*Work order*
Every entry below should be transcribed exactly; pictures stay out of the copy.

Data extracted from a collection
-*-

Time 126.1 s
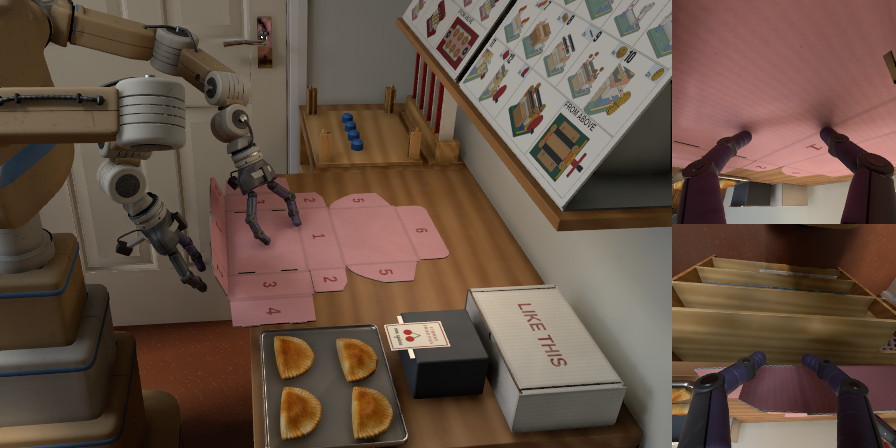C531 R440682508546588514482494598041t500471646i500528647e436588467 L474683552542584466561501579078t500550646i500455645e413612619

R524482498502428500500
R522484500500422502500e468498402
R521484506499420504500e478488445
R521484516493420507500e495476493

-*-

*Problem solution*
Time 126.1 s
C531 R440682508546588514482494598041t500471646i500528647e436588467 L474683552542584466561501579078t500550646i500455645e413612619

R524482498502428500500
R522484500500422502500e468498402
R521484506499420504500e478488445
R521484516493420507500e495476493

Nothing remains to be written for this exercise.